In that one market, $6.2M of a $12.9M monthly spend runs through streaming, and we can name which of 151 firms spent it. One firm allocates 81.3% of its budget to streaming while several rivals spending over $300,000 a month sit at 0%. That firm-by-firm resolution is the foundation. If you can attribute spend to a household and a firm, you can attribute the household’s next action to the spend.

Compare that to a market still stuck at 3% streaming, and the attribution gap is the competitive gap. The firms that moved to streaming can prove what it did. The firms still on broadcast are buying impressions they cannot trace.

Why Last-Click Will Lie to You

If you judge CTV by last-click, you’ll kill a channel that’s working. Here’s the trap.

Last-Click Attribution

  • Credits the final touch only
  • Sends CTV's conversions to 'search' or 'direct'
  • Built for clicks, not screens
  • Under-credits demand creation

Household Lift Attribution

  • Compares exposed vs unexposed households
  • Credits the branded-search lift CTV caused
  • Built for awareness channels
  • Ties upper-funnel spend to intake

CTV creates the demand that search captures. A household sees your spot, then searches your name, then clicks a search ad, then converts. Last-click hands every dollar of that credit to search. The CTV impression that started the chain gets nothing. Multiply that across a campaign and you’ll conclude streaming doesn’t work, right before you cut the only channel building your name.

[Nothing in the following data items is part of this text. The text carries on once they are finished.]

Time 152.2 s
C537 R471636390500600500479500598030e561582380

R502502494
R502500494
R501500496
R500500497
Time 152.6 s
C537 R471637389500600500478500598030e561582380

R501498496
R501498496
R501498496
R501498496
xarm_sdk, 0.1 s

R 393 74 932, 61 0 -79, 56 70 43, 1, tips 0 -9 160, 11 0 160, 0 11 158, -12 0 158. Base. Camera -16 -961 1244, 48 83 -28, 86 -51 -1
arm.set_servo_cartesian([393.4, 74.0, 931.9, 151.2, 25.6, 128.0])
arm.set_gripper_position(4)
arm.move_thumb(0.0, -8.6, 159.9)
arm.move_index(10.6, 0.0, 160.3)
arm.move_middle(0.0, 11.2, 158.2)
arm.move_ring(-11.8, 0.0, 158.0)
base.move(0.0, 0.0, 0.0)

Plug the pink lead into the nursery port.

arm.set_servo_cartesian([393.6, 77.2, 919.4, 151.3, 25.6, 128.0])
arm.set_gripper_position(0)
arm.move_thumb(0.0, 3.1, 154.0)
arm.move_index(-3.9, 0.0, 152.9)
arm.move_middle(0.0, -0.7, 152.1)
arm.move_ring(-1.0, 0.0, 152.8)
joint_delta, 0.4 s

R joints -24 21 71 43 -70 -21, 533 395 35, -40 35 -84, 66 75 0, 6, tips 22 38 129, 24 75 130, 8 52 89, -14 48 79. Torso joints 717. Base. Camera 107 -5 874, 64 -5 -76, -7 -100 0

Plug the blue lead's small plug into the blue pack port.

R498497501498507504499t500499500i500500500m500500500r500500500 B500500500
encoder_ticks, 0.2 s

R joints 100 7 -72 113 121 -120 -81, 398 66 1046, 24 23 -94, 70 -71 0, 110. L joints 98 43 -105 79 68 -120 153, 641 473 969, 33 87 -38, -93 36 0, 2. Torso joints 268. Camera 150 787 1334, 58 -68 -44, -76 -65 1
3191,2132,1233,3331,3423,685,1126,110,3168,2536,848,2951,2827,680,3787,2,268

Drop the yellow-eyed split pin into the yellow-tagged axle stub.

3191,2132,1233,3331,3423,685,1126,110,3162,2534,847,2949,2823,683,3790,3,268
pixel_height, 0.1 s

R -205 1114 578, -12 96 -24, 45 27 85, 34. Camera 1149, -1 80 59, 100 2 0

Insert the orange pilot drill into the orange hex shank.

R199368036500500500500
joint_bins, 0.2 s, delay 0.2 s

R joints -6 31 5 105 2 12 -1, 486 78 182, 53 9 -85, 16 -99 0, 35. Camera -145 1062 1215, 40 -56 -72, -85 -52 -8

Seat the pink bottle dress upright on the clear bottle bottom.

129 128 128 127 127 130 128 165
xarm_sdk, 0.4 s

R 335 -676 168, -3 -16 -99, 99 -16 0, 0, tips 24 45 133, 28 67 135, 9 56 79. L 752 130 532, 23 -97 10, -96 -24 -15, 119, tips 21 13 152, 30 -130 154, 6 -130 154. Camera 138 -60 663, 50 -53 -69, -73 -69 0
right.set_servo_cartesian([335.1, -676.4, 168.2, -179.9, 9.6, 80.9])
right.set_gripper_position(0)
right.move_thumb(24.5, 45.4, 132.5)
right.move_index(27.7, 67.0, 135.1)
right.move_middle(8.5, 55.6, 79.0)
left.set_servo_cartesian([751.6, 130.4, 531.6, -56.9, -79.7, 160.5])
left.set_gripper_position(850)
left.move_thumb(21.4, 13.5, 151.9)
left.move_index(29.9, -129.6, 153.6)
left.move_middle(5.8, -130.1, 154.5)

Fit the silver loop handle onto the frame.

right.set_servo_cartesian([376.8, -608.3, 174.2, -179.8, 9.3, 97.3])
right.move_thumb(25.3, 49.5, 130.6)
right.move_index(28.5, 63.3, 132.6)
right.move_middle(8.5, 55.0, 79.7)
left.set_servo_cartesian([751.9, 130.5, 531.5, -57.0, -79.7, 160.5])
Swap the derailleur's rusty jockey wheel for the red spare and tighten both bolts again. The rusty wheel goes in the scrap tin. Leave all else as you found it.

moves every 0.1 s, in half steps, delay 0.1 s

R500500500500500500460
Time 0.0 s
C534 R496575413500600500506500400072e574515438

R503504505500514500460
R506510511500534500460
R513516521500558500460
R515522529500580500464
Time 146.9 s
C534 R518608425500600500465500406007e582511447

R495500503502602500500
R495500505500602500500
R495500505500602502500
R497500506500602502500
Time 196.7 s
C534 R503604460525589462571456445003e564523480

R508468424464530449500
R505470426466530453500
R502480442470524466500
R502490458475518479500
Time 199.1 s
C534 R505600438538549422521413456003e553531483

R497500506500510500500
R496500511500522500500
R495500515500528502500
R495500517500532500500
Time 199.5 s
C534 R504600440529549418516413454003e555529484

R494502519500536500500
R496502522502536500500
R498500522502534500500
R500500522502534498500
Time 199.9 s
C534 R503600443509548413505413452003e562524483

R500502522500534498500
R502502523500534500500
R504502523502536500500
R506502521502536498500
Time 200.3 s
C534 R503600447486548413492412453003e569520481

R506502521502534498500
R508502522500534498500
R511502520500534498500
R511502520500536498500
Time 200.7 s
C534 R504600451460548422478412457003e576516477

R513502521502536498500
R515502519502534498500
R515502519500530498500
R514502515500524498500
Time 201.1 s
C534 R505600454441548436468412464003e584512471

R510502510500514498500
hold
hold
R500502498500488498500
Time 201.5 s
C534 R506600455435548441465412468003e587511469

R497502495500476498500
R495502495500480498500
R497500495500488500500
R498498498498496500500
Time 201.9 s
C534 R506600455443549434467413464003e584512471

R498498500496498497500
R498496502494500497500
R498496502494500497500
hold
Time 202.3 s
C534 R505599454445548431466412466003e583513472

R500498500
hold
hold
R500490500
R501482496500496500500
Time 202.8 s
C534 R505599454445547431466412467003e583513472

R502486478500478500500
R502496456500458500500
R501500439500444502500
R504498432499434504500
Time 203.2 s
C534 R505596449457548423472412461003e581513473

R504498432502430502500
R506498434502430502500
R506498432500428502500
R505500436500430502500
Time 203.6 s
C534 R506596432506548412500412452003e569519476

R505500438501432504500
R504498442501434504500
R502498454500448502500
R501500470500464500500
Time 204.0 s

Measure lift instead, and the time CTV takes to work shows up as rising branded demand, not a same-day click.

Setting Up Attribution Before You Spend

Get the measurement scaffolding in place before the first impression runs, or you’ll have no baseline to compare against.

Tag every campaign to its geography. Stand up call tracking with numbers mapped to your targeted zip codes. Baseline your branded-search volume and direct traffic now, so the lift is visible later. Hold out a portion of comparable households as a control. None of this requires a cookie, and all of it survives the privacy changes breaking display.

This is also where the cost of CTV earns its premium. You pay a higher CPM than broadcast, but you can prove what the spend did. Broadcast can’t show you a single attributable household.

CTV is the rare TV channel you can actually measure. Trace the household, not the cookie.

References

  1. Nielsen. "The Gauge: Streaming Captures 47.5% of Total TV Usage." December 2025.
  2. IAB. "2025 Digital Video Advertising Spend Report." 2025.
  3. MNTN Research. "Increased Investment in CTV Leads to Better Performance." 2023.
  4. Taqtics Market Intelligence. "Atlanta Legal Advertising Channel Mix, 151 Tracked Firms." December 2025.
  5. Taqtics Market Intelligence. "Legal Advertising Streaming Adoption by Market." December 2025.